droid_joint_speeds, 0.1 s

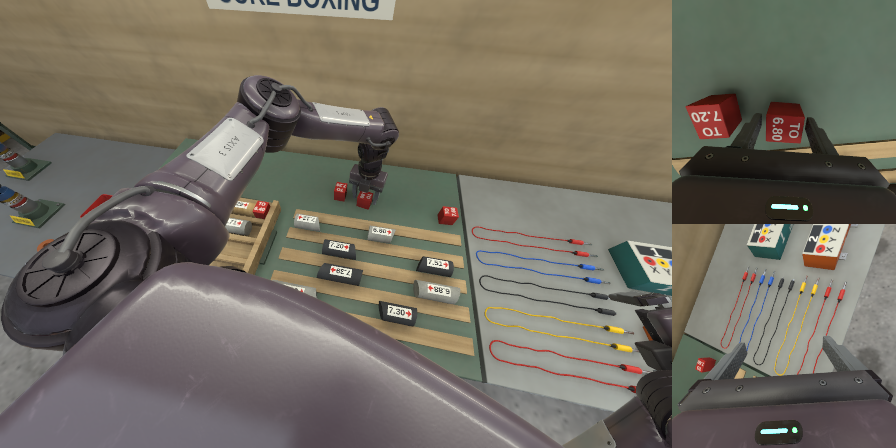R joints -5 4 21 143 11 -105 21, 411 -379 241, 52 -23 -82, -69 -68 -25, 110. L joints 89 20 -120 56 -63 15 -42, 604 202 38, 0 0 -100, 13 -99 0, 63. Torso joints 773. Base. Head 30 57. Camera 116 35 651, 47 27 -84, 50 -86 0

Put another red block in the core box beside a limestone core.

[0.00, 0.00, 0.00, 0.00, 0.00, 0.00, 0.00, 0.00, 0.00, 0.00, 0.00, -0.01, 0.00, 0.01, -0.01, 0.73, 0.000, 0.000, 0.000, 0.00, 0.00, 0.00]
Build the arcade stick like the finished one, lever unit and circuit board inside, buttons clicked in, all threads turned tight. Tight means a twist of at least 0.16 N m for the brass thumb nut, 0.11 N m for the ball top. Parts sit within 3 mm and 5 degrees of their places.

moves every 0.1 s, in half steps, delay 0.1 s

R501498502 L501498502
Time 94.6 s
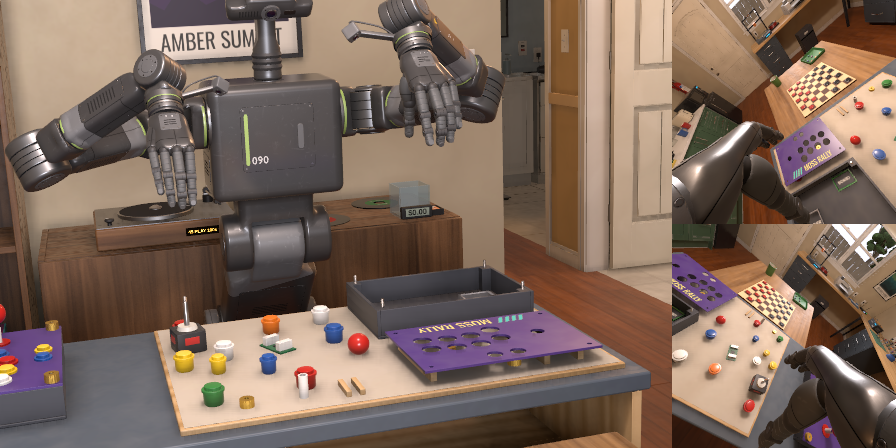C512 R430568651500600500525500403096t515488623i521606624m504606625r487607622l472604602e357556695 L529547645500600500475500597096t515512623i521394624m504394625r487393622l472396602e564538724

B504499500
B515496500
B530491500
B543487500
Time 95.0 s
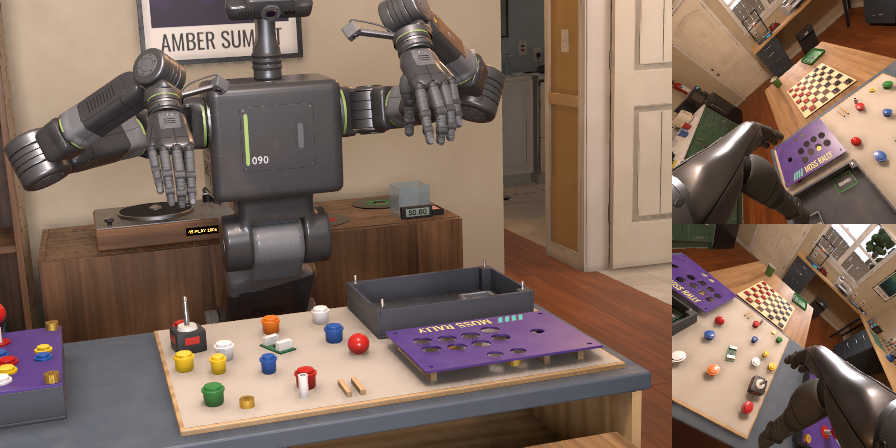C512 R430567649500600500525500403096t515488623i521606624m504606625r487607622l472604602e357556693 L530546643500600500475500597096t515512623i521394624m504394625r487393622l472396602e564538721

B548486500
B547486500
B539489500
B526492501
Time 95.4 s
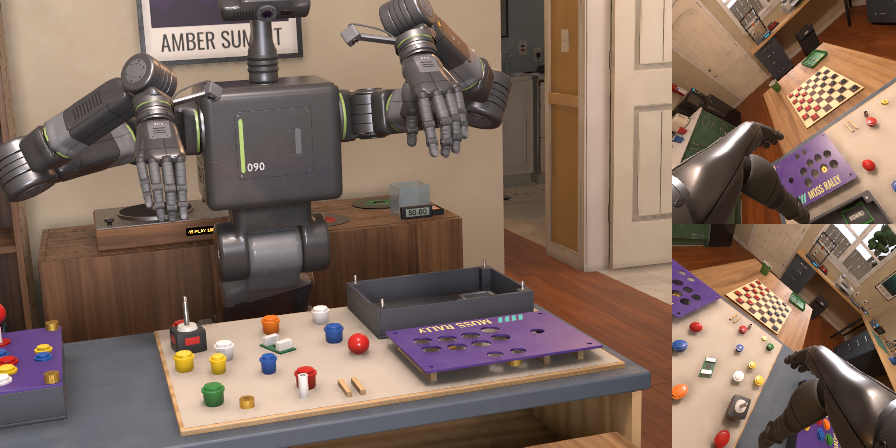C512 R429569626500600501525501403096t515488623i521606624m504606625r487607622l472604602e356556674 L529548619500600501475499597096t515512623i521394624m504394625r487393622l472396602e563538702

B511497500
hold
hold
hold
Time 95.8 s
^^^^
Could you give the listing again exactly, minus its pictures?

droid_joint_speeds, 0.1 s

R joints -5 4 21 143 11 -105 21, 411 -379 241, 52 -23 -82, -69 -68 -25, 110. L joints 89 20 -120 56 -63 15 -42, 604 202 38, 0 0 -100, 13 -99 0, 63. Torso joints 773. Base. Head 30 57. Camera 116 35 651, 47 27 -84, 50 -86 0

Put another red block in the core box beside a limestone core.

[0.00, 0.00, 0.00, 0.00, 0.00, 0.00, 0.00, 0.00, 0.00, 0.00, 0.00, -0.01, 0.00, 0.01, -0.01, 0.73, 0.000, 0.000, 0.000, 0.00, 0.00, 0.00]
Build the arcade stick like the finished one, lever unit and circuit board inside, buttons clicked in, all threads turned tight. Tight means a twist of at least 0.16 N m for the brass thumb nut, 0.11 N m for the ball top. Parts sit within 3 mm and 5 degrees of their places.

moves every 0.1 s, in half steps, delay 0.1 s

R501498502 L501498502
Time 94.6 s
C512 R430568651500600500525500403096t515488623i521606624m504606625r487607622l472604602e357556695 L529547645500600500475500597096t515512623i521394624m504394625r487393622l472396602e564538724

B504499500
B515496500
B530491500
B543487500
Time 95.0 s
C512 R430567649500600500525500403096t515488623i521606624m504606625r487607622l472604602e357556693 L530546643500600500475500597096t515512623i521394624m504394625r487393622l472396602e564538721

B548486500
B547486500
B539489500
B526492501
Time 95.4 s
C512 R429569626500600501525501403096t515488623i521606624m504606625r487607622l472604602e356556674 L529548619500600501475499597096t515512623i521394624m504394625r487393622l472396602e563538702

B511497500
hold
hold
hold
Time 95.8 s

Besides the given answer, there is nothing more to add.